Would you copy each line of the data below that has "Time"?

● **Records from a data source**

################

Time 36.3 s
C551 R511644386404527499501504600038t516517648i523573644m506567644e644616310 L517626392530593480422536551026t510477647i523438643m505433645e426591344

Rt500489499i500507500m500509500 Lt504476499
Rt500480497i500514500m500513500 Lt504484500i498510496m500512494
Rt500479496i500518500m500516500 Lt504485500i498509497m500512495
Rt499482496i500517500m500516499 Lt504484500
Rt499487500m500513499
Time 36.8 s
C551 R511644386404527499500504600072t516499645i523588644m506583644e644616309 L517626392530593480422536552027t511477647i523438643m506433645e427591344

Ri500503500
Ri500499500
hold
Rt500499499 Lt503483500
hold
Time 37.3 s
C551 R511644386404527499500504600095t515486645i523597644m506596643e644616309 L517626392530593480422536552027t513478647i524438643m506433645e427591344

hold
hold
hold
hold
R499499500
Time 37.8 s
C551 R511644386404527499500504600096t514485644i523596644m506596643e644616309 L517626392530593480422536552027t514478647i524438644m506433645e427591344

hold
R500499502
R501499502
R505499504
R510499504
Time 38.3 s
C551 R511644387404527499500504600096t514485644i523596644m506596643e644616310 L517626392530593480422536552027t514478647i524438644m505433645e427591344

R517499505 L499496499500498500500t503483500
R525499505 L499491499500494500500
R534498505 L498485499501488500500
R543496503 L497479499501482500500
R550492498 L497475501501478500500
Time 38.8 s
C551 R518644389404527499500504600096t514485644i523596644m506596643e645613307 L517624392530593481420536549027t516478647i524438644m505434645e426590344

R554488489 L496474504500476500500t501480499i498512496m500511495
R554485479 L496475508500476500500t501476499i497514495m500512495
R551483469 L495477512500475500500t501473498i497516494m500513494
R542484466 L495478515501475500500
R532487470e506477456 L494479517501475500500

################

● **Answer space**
Time 36.3 s
Time 36.8 s
Time 37.3 s
Time 37.8 s
Time 38.3 s
Time 38.8 s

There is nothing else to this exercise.